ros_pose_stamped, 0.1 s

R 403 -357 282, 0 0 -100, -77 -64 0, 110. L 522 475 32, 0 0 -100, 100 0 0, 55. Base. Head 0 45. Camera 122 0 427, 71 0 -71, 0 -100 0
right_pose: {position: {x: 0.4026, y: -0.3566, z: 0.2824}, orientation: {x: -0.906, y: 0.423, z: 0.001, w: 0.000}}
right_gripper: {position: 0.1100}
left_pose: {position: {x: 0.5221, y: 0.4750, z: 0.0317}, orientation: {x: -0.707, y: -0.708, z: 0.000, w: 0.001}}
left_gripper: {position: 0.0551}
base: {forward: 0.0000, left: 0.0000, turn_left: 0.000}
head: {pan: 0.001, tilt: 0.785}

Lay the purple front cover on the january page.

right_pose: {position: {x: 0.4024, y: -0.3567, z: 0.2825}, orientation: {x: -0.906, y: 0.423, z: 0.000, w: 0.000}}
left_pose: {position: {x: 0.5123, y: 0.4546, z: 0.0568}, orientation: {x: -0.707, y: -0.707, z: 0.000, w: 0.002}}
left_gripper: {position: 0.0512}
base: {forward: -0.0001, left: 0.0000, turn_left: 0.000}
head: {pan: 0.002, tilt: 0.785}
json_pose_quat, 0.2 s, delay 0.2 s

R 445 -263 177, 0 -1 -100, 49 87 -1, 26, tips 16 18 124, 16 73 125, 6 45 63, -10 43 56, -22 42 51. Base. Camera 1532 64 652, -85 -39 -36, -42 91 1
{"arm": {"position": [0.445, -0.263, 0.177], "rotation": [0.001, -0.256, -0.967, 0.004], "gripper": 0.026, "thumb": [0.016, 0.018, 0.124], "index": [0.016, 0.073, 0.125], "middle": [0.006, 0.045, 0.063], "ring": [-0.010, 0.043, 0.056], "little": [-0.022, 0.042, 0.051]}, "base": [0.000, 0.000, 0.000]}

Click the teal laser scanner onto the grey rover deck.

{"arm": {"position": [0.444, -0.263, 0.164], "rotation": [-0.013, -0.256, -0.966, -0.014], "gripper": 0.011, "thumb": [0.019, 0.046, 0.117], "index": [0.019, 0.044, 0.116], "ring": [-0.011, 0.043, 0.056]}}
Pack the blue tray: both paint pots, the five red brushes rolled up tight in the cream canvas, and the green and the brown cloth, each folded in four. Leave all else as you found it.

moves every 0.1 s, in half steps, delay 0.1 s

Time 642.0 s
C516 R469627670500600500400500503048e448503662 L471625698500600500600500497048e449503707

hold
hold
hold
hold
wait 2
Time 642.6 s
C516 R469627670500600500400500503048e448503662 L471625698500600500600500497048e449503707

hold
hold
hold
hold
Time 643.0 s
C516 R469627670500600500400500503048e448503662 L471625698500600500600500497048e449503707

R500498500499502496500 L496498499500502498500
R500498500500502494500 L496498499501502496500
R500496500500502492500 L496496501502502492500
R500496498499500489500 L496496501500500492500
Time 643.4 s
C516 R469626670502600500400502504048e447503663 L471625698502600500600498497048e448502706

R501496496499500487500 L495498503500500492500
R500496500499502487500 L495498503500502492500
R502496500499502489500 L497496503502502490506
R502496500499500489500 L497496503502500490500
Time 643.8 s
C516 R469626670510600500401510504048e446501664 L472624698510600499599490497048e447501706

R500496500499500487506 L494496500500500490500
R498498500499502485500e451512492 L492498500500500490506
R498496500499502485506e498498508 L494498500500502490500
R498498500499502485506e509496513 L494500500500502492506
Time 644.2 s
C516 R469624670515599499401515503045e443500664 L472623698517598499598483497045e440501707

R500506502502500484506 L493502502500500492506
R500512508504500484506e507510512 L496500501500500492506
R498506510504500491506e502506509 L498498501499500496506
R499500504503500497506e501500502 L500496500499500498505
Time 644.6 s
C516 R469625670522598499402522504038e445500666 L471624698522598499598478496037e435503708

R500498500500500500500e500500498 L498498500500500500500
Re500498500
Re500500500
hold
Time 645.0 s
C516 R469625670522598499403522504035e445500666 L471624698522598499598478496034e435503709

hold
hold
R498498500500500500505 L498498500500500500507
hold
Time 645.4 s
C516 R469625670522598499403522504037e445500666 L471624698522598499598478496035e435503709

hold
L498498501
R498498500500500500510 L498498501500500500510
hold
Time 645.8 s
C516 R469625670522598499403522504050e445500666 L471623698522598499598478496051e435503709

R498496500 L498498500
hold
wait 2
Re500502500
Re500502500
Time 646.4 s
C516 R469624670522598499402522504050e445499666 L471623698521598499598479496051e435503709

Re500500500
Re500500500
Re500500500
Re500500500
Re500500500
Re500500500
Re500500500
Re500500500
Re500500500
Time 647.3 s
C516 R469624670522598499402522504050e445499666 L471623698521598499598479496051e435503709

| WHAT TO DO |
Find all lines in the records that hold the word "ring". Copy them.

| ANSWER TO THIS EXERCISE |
{"arm": {"position": [0.445, -0.263, 0.177], "rotation": [0.001, -0.256, -0.967, 0.004], "gripper": 0.026, "thumb": [0.016, 0.018, 0.124], "index": [0.016, 0.073, 0.125], "middle": [0.006, 0.045, 0.063], "ring": [-0.010, 0.043, 0.056], "little": [-0.022, 0.042, 0.051]}, "base": [0.000, 0.000, 0.000]}
{"arm": {"position": [0.444, -0.263, 0.164], "rotation": [-0.013, -0.256, -0.966, -0.014], "gripper": 0.011, "thumb": [0.019, 0.046, 0.117], "index": [0.019, 0.044, 0.116], "ring": [-0.011, 0.043, 0.056]}}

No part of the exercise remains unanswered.